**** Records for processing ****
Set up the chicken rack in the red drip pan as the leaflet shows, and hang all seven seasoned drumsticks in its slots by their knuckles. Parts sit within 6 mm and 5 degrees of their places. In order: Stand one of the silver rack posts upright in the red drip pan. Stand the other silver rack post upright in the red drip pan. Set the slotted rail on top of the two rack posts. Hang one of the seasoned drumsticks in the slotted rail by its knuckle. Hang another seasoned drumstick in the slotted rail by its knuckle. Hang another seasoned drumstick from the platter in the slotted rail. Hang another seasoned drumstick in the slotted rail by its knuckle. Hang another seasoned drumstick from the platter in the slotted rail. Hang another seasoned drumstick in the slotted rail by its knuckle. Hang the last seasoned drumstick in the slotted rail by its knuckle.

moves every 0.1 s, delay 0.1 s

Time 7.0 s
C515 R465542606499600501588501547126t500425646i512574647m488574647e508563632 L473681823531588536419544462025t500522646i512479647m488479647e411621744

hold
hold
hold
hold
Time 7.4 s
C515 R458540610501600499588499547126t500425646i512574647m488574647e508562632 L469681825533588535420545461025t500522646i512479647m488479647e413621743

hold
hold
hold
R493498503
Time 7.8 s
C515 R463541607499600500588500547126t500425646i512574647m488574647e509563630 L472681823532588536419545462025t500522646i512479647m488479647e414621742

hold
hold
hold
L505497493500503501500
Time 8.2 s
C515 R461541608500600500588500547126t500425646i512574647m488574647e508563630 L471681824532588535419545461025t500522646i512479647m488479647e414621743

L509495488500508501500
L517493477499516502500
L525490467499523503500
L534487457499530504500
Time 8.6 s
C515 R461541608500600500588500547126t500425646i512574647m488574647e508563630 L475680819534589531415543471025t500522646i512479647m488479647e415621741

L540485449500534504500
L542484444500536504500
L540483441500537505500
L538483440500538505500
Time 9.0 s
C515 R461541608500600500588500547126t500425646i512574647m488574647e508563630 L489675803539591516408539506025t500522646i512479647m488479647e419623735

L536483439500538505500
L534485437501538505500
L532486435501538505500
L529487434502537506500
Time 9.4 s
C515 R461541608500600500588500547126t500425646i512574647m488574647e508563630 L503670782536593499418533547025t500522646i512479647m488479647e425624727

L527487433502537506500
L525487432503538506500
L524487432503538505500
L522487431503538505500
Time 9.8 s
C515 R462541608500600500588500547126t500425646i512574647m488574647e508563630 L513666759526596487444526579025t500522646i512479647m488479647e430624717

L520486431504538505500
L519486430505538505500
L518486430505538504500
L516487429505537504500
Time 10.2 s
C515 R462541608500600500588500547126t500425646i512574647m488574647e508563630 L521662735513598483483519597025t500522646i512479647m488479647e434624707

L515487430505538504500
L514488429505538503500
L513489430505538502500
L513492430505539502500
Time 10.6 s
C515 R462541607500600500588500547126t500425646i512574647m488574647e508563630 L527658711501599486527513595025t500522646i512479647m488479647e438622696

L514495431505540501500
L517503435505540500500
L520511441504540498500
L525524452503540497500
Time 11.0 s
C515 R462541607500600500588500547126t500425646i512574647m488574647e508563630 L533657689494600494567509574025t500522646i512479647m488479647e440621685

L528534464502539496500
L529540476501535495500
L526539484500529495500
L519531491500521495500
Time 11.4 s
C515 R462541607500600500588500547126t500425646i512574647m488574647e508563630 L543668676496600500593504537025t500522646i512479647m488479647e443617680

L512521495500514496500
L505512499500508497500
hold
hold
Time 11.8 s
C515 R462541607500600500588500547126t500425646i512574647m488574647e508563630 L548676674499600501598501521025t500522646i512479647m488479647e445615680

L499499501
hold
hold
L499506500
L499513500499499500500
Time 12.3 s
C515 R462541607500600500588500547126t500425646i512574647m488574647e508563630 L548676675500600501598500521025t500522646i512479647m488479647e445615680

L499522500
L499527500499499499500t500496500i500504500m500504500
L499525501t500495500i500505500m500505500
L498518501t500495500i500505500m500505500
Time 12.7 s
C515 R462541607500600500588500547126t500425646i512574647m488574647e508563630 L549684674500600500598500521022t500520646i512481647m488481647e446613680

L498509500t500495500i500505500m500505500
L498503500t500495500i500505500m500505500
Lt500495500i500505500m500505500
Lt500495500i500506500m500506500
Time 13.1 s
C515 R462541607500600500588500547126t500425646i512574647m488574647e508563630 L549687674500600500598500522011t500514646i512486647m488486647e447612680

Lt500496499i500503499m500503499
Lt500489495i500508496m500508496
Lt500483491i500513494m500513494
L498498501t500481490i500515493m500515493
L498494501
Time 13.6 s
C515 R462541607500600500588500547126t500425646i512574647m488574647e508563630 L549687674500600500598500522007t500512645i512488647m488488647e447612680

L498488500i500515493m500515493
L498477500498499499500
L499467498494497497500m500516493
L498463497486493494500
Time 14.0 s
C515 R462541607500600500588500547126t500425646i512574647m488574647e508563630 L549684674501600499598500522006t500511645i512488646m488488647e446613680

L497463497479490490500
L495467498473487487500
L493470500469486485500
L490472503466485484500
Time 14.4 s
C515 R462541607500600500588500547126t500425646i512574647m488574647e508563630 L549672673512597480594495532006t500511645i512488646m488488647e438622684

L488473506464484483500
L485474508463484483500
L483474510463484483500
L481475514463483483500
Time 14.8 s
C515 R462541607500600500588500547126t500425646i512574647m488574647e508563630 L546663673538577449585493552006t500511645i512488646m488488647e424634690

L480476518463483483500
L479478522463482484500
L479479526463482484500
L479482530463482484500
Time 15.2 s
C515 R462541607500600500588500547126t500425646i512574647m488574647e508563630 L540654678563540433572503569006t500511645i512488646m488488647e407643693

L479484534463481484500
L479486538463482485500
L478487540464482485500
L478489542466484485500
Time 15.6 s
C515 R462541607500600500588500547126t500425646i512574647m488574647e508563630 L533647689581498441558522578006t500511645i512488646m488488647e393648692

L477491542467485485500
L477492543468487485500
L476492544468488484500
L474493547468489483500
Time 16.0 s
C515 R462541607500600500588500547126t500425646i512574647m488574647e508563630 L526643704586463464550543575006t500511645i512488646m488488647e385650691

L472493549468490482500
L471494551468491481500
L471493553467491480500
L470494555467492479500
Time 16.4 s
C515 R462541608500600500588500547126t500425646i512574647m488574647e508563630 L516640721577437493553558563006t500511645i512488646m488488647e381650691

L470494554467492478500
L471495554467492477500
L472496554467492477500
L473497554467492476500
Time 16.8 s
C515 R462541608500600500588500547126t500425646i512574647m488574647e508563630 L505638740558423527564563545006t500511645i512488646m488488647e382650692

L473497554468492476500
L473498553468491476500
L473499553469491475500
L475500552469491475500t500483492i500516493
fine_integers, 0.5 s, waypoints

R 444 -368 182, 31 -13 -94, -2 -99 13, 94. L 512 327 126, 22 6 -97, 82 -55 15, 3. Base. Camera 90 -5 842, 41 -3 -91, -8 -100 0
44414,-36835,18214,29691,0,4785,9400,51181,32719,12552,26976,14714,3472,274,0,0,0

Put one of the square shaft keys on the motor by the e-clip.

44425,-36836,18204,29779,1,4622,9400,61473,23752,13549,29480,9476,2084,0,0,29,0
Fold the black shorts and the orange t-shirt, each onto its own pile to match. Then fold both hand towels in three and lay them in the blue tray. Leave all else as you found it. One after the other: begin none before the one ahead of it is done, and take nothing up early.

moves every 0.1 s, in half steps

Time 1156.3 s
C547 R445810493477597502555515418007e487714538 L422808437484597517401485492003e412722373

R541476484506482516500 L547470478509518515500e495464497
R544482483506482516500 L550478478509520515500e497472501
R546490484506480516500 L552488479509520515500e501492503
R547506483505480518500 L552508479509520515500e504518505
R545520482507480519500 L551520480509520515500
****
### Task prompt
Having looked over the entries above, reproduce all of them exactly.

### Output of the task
Set up the chicken rack in the red drip pan as the leaflet shows, and hang all seven seasoned drumsticks in its slots by their knuckles. Parts sit within 6 mm and 5 degrees of their places. In order: Stand one of the silver rack posts upright in the red drip pan. Stand the other silver rack post upright in the red drip pan. Set the slotted rail on top of the two rack posts. Hang one of the seasoned drumsticks in the slotted rail by its knuckle. Hang another seasoned drumstick in the slotted rail by its knuckle. Hang another seasoned drumstick from the platter in the slotted rail. Hang another seasoned drumstick in the slotted rail by its knuckle. Hang another seasoned drumstick from the platter in the slotted rail. Hang another seasoned drumstick in the slotted rail by its knuckle. Hang the last seasoned drumstick in the slotted rail by its knuckle.

moves every 0.1 s, delay 0.1 s

Time 7.0 s
C515 R465542606499600501588501547126t500425646i512574647m488574647e508563632 L473681823531588536419544462025t500522646i512479647m488479647e411621744

hold
hold
hold
hold
Time 7.4 s
C515 R458540610501600499588499547126t500425646i512574647m488574647e508562632 L469681825533588535420545461025t500522646i512479647m488479647e413621743

hold
hold
hold
R493498503
Time 7.8 s
C515 R463541607499600500588500547126t500425646i512574647m488574647e509563630 L472681823532588536419545462025t500522646i512479647m488479647e414621742

hold
hold
hold
L505497493500503501500
Time 8.2 s
C515 R461541608500600500588500547126t500425646i512574647m488574647e508563630 L471681824532588535419545461025t500522646i512479647m488479647e414621743

L509495488500508501500
L517493477499516502500
L525490467499523503500
L534487457499530504500
Time 8.6 s
C515 R461541608500600500588500547126t500425646i512574647m488574647e508563630 L475680819534589531415543471025t500522646i512479647m488479647e415621741

L540485449500534504500
L542484444500536504500
L540483441500537505500
L538483440500538505500
Time 9.0 s
C515 R461541608500600500588500547126t500425646i512574647m488574647e508563630 L489675803539591516408539506025t500522646i512479647m488479647e419623735

L536483439500538505500
L534485437501538505500
L532486435501538505500
L529487434502537506500
Time 9.4 s
C515 R461541608500600500588500547126t500425646i512574647m488574647e508563630 L503670782536593499418533547025t500522646i512479647m488479647e425624727

L527487433502537506500
L525487432503538506500
L524487432503538505500
L522487431503538505500
Time 9.8 s
C515 R462541608500600500588500547126t500425646i512574647m488574647e508563630 L513666759526596487444526579025t500522646i512479647m488479647e430624717

L520486431504538505500
L519486430505538505500
L518486430505538504500
L516487429505537504500
Time 10.2 s
C515 R462541608500600500588500547126t500425646i512574647m488574647e508563630 L521662735513598483483519597025t500522646i512479647m488479647e434624707

L515487430505538504500
L514488429505538503500
L513489430505538502500
L513492430505539502500
Time 10.6 s
C515 R462541607500600500588500547126t500425646i512574647m488574647e508563630 L527658711501599486527513595025t500522646i512479647m488479647e438622696

L514495431505540501500
L517503435505540500500
L520511441504540498500
L525524452503540497500
Time 11.0 s
C515 R462541607500600500588500547126t500425646i512574647m488574647e508563630 L533657689494600494567509574025t500522646i512479647m488479647e440621685

L528534464502539496500
L529540476501535495500
L526539484500529495500
L519531491500521495500
Time 11.4 s
C515 R462541607500600500588500547126t500425646i512574647m488574647e508563630 L543668676496600500593504537025t500522646i512479647m488479647e443617680

L512521495500514496500
L505512499500508497500
hold
hold
Time 11.8 s
C515 R462541607500600500588500547126t500425646i512574647m488574647e508563630 L548676674499600501598501521025t500522646i512479647m488479647e445615680

L499499501
hold
hold
L499506500
L499513500499499500500
Time 12.3 s
C515 R462541607500600500588500547126t500425646i512574647m488574647e508563630 L548676675500600501598500521025t500522646i512479647m488479647e445615680

L499522500
L499527500499499499500t500496500i500504500m500504500
L499525501t500495500i500505500m500505500
L498518501t500495500i500505500m500505500
Time 12.7 s
C515 R462541607500600500588500547126t500425646i512574647m488574647e508563630 L549684674500600500598500521022t500520646i512481647m488481647e446613680

L498509500t500495500i500505500m500505500
L498503500t500495500i500505500m500505500
Lt500495500i500505500m500505500
Lt500495500i500506500m500506500
Time 13.1 s
C515 R462541607500600500588500547126t500425646i512574647m488574647e508563630 L549687674500600500598500522011t500514646i512486647m488486647e447612680

Lt500496499i500503499m500503499
Lt500489495i500508496m500508496
Lt500483491i500513494m500513494
L498498501t500481490i500515493m500515493
L498494501
Time 13.6 s
C515 R462541607500600500588500547126t500425646i512574647m488574647e508563630 L549687674500600500598500522007t500512645i512488647m488488647e447612680

L498488500i500515493m500515493
L498477500498499499500
L499467498494497497500m500516493
L498463497486493494500
Time 14.0 s
C515 R462541607500600500588500547126t500425646i512574647m488574647e508563630 L549684674501600499598500522006t500511645i512488646m488488647e446613680

L497463497479490490500
L495467498473487487500
L493470500469486485500
L490472503466485484500
Time 14.4 s
C515 R462541607500600500588500547126t500425646i512574647m488574647e508563630 L549672673512597480594495532006t500511645i512488646m488488647e438622684

L488473506464484483500
L485474508463484483500
L483474510463484483500
L481475514463483483500
Time 14.8 s
C515 R462541607500600500588500547126t500425646i512574647m488574647e508563630 L546663673538577449585493552006t500511645i512488646m488488647e424634690

L480476518463483483500
L479478522463482484500
L479479526463482484500
L479482530463482484500
Time 15.2 s
C515 R462541607500600500588500547126t500425646i512574647m488574647e508563630 L540654678563540433572503569006t500511645i512488646m488488647e407643693

L479484534463481484500
L479486538463482485500
L478487540464482485500
L478489542466484485500
Time 15.6 s
C515 R462541607500600500588500547126t500425646i512574647m488574647e508563630 L533647689581498441558522578006t500511645i512488646m488488647e393648692

L477491542467485485500
L477492543468487485500
L476492544468488484500
L474493547468489483500
Time 16.0 s
C515 R462541607500600500588500547126t500425646i512574647m488574647e508563630 L526643704586463464550543575006t500511645i512488646m488488647e385650691

L472493549468490482500
L471494551468491481500
L471493553467491480500
L470494555467492479500
Time 16.4 s
C515 R462541608500600500588500547126t500425646i512574647m488574647e508563630 L516640721577437493553558563006t500511645i512488646m488488647e381650691

L470494554467492478500
L471495554467492477500
L472496554467492477500
L473497554467492476500
Time 16.8 s
C515 R462541608500600500588500547126t500425646i512574647m488574647e508563630 L505638740558423527564563545006t500511645i512488646m488488647e382650692

L473497554468492476500
L473498553468491476500
L473499553469491475500
L475500552469491475500t500483492i500516493
fine_integers, 0.5 s, waypoints

R 444 -368 182, 31 -13 -94, -2 -99 13, 94. L 512 327 126, 22 6 -97, 82 -55 15, 3. Base. Camera 90 -5 842, 41 -3 -91, -8 -100 0
44414,-36835,18214,29691,0,4785,9400,51181,32719,12552,26976,14714,3472,274,0,0,0

Put one of the square shaft keys on the motor by the e-clip.

44425,-36836,18204,29779,1,4622,9400,61473,23752,13549,29480,9476,2084,0,0,29,0
Fold the black shorts and the orange t-shirt, each onto its own pile to match. Then fold both hand towels in three and lay them in the blue tray. Leave all else as you found it. One after the other: begin none before the one ahead of it is done, and take nothing up early.

moves every 0.1 s, in half steps

Time 1156.3 s
C547 R445810493477597502555515418007e487714538 L422808437484597517401485492003e412722373

R541476484506482516500 L547470478509518515500e495464497
R544482483506482516500 L550478478509520515500e497472501
R546490484506480516500 L552488479509520515500e501492503
R547506483505480518500 L552508479509520515500e504518505
R545520482507480519500 L551520480509520515500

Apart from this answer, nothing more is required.